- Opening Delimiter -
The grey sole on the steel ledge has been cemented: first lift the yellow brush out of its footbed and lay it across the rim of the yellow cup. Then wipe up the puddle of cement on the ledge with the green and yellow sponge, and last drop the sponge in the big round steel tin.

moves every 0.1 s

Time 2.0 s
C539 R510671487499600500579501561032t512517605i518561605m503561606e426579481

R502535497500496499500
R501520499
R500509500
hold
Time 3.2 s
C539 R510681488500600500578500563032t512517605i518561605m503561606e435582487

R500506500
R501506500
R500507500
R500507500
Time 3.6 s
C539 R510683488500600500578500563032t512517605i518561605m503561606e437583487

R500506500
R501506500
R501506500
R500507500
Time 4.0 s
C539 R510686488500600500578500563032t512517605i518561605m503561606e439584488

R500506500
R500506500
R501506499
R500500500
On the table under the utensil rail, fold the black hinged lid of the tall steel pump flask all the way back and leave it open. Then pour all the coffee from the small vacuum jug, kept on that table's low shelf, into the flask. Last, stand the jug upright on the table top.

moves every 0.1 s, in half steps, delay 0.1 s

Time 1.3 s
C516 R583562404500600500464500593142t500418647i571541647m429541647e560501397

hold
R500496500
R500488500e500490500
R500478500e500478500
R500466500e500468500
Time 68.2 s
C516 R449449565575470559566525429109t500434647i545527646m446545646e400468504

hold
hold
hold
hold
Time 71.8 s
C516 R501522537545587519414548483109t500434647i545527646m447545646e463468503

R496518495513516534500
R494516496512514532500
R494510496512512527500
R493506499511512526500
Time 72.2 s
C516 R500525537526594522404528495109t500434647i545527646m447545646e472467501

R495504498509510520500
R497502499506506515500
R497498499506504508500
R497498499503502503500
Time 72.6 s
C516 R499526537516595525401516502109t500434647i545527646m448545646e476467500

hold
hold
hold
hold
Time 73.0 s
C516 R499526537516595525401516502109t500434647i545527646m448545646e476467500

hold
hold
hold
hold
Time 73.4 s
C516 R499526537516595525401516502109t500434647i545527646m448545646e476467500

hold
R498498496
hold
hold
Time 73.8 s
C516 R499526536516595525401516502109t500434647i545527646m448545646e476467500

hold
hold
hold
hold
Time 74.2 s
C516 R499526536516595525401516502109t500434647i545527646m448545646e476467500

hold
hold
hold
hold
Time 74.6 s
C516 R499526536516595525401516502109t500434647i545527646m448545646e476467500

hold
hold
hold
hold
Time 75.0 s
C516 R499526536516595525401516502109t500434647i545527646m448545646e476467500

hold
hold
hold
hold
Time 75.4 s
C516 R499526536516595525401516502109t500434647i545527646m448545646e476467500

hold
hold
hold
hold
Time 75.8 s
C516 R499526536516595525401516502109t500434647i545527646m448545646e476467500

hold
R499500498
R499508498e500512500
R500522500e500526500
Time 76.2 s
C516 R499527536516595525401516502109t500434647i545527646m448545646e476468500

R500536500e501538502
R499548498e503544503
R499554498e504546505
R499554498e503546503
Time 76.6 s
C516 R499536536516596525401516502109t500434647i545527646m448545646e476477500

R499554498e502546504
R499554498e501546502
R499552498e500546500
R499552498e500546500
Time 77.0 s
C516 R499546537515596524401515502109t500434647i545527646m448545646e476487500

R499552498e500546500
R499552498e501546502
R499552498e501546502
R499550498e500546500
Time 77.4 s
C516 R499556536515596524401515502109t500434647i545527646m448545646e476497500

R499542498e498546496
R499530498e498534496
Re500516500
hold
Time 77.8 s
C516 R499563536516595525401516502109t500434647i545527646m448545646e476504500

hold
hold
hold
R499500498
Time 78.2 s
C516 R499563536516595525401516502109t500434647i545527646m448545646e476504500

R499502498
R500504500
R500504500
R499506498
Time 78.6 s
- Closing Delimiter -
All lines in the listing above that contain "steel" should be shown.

The grey sole on the steel ledge has been cemented: first lift the yellow brush out of its footbed and lay it across the rim of the yellow cup. Then wipe up the puddle of cement on the ledge with the green and yellow sponge, and last drop the sponge in the big round steel tin.
On the table under the utensil rail, fold the black hinged lid of the tall steel pump flask all the way back and leave it open. Then pour all the coffee from the small vacuum jug, kept on that table's low shelf, into the flask. Last, stand the jug upright on the table top.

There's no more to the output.